Determining Necrotizing Fasciitis: Diagnostic Criteria and Approach
Necrotizing fasciitis is primarily determined by clinical presentation, with a wooden-hard feel of subcutaneous tissues being pathognomonic, supported by laboratory findings such as the LRINEC score, and confirmed through surgical exploration when suspected. 1
Clinical Presentation and Initial Assessment
Key Clinical Features
- Edema extending beyond visible erythema
- Wooden-hard feel of subcutaneous tissues (pathognomonic)

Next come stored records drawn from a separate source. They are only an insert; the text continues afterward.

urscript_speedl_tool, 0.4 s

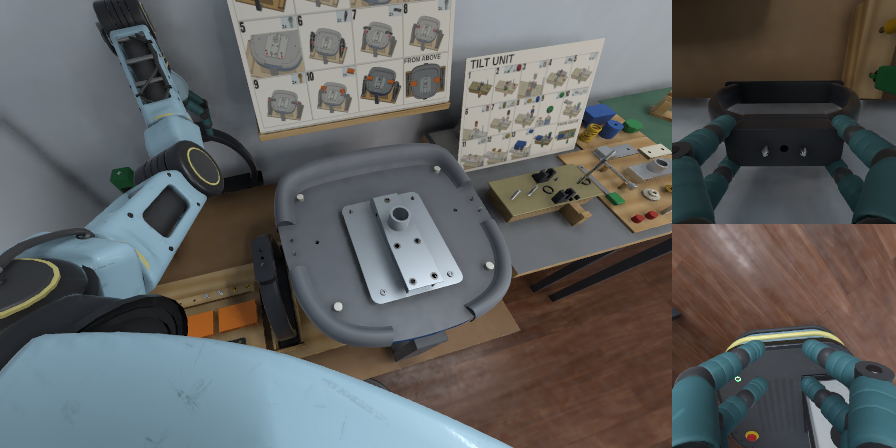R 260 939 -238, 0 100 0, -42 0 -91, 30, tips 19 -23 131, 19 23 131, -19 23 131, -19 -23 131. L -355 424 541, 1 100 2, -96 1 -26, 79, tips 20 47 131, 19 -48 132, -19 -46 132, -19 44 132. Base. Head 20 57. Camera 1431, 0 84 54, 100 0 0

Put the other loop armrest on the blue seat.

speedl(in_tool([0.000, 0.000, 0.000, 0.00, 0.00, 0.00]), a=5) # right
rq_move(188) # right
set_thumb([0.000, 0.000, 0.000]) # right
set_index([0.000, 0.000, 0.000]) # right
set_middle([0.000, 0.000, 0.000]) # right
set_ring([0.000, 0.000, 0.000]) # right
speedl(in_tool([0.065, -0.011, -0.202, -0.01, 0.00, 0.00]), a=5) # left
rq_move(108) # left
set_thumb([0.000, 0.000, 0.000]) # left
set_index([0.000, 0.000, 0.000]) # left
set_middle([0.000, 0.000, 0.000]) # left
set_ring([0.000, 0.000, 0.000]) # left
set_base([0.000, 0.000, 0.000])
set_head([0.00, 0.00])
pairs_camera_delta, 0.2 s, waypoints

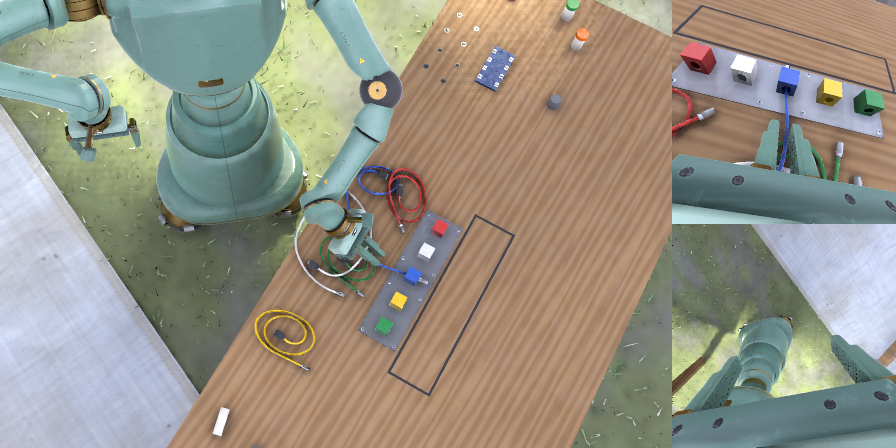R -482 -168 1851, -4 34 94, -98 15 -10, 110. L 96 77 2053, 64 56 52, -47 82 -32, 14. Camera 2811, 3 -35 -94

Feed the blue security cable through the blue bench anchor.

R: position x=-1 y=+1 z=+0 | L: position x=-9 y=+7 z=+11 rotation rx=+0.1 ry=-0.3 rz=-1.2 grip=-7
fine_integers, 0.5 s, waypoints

- Skin discoloration and anesthesia of involved skin
- Bullous lesions and skin necrosis
- Broad erythematous tract along infection route
- Systemic toxicity: high fever, disorientation, altered mental status 1
Diagnostic Tests
- Probe test: Blunt instrument dissection of superficial fascial planes beyond wound margins 1
- Finger test: Surgical exploration revealing lack of resistance to finger dissection, presence of dishwater-gray exudate 2, 1
- Frozen-section biopsy: Early performance (within hours of symptom onset) can provide definitive diagnosis with significant mortality reduction 3
Laboratory Assessment
LRINEC Score
Points assigned for abnormalities in six variables:
- C-reactive protein > 150 mg/L
- White blood cell count > 15,000/μL
- Hemoglobin < 13.5 g/dL
- Serum sodium < 135 mmol/L
- Serum creatinine > 1.6 mg/dL
- Serum glucose > 180 mg/dL
A score ≥8 indicates 75% risk of necrotizing fasciitis 2
Important caveat: Recent evidence shows LRINEC lacks sensitivity for diagnosing necrotizing infections, with sensitivity of only 59.2% for scores <6 2, 4
Imaging Studies
Imaging should never delay surgical consultation and intervention 2, 1
Computed Tomography (CT)
- Most sensitive modality for detecting soft tissue gas (89% sensitivity, 93% specificity)
- Key findings: fascial thickening, fat stranding, fluid/gas collections along fascial planes 2
- 100% sensitivity, 81% specificity, 76% positive predictive value, 100% negative predictive value 2
Magnetic Resonance Imaging (MRI)
- Gold standard imaging method with highest soft tissue contrast 5
- Key findings: thick (≥3mm) abnormal signal intensity on fat-suppressed T2-weighted images, low signal intensity in deep fascia, non-enhancing portions in deep fascia 2
- 100% sensitivity, 86% specificity 4
Ultrasound
- Rapid bedside assessment
- Findings: diffuse subcutaneous thickening with fluid accumulation >4mm along deep fascial layer
- 88.2% sensitivity, 93.3% specificity, 91.9% diagnostic accuracy 2
Predisposing Factors
Risk Conditions
- Diabetes mellitus (significant risk factor for limb amputation) 1, 6
- Arteriosclerotic vascular disease
- Venous insufficiency with edema
- Obesity
- Immunocompromised states
- Alcoholism 1
Triggering Events
- Minor trauma (80% of cases)
- Insect bites
- Injection sites
- Boils or abscesses
- Chronic vascular ulcers
- Perianal or Bartholin gland abscesses 1
Diagnostic Algorithm
- High clinical suspicion based on presentation (wooden-hard feel, disproportionate pain)
- Calculate LRINEC score - useful if high (≥8) but cannot rule out if low
- Perform bedside tests (probe test, finger test) if wound present
- Obtain imaging (CT or MRI) if diagnosis uncertain but do not delay surgical consultation
- Perform frozen-section biopsy for definitive early diagnosis
- Immediate surgical exploration if clinical suspicion remains high regardless of other findings
Remember: Early diagnosis is missed or delayed in 85-100% of cases due to lack of specific clinical features in initial stages 7. Maintain a high index of suspicion, as this remains the most important tool for early diagnosis.